Participant consent and release form

The undersigned hereby authorizes or ratifies, in addition to the release of the above information, using quotes and testimonials, the taking and use of photographs, film, audiotape and/or videotape during treatment or other procedures including special events hosted by Ochsner Health System and its subsidiaries and affiliates for use by these institutions for the purpose of public relations, business development, sales, and internal and external marketing activities, including use by or for news media, and further authorizes the use of the undersigned’s name with said photos, film, print or tape in advertising activities, television commercials or broadcasts, radio ads or broadcasts, onsite vehicles (plasma screens, kiosks, etc.), print ads, annual reports, brochures, web sites, online outlets, outside billboards, business communications, books, scientific or industry papers, internal communications, e-newsletters, email marketing, social media platforms or outlets (including but not limited to mobile/smart phones, Facebook, Twitter, YouTube, Flicker, etc, and/or any digital technologies, including those not known today.)

In authorizing the release of the confidential information identified above, I hereby waive all restrictions or privileges imposed by law and release Ochsner Health System and its staff from any restriction or privilege imposed by law in connection with the disclosure or release of any professional record, observation, or communication.

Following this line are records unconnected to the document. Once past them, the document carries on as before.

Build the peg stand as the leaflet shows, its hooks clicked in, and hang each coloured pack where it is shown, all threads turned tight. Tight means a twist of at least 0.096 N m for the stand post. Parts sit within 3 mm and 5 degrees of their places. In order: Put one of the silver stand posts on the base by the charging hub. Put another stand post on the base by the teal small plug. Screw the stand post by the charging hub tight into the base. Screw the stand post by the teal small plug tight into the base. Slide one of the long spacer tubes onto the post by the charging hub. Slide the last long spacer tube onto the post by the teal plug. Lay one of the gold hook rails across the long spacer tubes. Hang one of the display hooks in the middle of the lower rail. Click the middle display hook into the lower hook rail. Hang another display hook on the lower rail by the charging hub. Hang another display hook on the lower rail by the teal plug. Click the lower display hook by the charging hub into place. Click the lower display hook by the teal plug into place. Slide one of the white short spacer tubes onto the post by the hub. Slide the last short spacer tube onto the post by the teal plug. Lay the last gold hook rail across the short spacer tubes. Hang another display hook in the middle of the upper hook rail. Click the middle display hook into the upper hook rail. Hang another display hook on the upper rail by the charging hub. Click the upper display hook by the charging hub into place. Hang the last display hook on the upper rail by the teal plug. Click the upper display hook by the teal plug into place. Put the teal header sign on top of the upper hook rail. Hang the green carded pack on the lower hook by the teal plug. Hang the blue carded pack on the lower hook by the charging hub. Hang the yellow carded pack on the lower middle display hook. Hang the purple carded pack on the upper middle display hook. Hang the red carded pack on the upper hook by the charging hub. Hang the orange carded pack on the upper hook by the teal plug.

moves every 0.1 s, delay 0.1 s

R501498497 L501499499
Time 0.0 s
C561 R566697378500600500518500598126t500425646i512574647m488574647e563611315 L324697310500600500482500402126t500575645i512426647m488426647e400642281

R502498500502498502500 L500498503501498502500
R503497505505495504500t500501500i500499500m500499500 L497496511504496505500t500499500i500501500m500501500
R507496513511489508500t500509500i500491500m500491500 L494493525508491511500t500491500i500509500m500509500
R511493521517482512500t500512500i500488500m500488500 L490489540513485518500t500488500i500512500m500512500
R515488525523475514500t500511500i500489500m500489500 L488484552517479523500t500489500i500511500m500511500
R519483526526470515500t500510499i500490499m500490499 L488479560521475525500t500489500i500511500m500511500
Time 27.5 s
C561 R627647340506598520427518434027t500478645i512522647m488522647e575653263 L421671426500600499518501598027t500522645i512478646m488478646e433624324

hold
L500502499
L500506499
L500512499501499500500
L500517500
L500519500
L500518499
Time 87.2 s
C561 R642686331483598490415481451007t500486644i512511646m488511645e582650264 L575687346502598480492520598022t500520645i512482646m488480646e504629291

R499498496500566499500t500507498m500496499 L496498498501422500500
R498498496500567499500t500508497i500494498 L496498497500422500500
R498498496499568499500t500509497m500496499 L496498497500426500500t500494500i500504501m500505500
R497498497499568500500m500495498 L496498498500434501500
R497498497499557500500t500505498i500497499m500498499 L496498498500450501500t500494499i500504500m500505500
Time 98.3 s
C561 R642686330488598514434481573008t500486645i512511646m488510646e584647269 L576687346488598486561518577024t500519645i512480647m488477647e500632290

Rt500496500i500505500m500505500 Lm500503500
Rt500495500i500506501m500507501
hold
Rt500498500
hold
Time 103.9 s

I do understand that the information that is being released may be subject to re-disclosure by the recipient and may no longer be protected. I understand that my treatment, payment, enrollment, or eligibility for benefits may not be conditioned on signing this authorization.

This authorization may be revoked in writing at any time, except to the extent that Ochsner Health System has already taken action in reliance on it. Letters to revoke this authorization should be addressed to Ochsner Health System, Release of Information Department, 1514 Jefferson Highway, New Orleans, LA, 70121.

If expiration date is left blank, authorization will expire within one year.